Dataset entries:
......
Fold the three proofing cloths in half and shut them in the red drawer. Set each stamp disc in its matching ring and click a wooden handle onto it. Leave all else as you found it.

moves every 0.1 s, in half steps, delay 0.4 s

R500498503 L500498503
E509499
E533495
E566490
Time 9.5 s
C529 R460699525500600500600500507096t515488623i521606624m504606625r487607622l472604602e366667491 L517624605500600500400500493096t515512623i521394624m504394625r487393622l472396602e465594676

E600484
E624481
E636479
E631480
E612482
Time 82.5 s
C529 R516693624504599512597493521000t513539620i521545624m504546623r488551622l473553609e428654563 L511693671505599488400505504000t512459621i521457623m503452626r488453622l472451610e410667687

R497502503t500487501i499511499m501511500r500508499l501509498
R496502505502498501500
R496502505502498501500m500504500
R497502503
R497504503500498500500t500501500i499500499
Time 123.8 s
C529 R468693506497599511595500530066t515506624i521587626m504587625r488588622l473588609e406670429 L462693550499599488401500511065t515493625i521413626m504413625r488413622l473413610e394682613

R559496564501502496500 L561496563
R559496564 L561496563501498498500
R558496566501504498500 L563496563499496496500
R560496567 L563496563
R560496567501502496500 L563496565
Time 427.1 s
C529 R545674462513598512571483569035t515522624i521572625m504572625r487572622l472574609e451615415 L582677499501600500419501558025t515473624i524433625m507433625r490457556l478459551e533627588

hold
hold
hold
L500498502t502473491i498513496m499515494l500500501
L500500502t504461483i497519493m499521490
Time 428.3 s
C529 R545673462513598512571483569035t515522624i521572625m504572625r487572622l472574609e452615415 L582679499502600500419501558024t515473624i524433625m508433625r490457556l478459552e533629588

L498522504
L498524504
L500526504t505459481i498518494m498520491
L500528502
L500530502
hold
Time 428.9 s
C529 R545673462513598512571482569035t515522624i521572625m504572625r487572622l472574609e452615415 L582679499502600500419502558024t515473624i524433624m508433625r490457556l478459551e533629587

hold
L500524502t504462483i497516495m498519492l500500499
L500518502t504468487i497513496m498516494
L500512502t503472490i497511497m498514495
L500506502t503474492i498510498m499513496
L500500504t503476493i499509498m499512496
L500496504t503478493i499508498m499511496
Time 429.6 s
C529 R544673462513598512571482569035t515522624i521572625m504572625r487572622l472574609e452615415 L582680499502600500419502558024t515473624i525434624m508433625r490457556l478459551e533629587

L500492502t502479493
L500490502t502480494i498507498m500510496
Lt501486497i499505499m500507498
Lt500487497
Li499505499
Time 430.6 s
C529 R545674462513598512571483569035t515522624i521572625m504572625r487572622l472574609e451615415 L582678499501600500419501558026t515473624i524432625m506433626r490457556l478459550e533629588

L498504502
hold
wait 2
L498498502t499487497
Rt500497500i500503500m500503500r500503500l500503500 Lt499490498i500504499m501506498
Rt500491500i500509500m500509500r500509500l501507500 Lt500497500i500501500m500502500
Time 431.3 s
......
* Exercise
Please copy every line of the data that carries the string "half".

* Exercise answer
Fold the three proofing cloths in half and shut them in the red drawer. Set each stamp disc in its matching ring and click a wooden handle onto it. Leave all else as you found it.
moves every 0.1 s, in half steps, delay 0.4 s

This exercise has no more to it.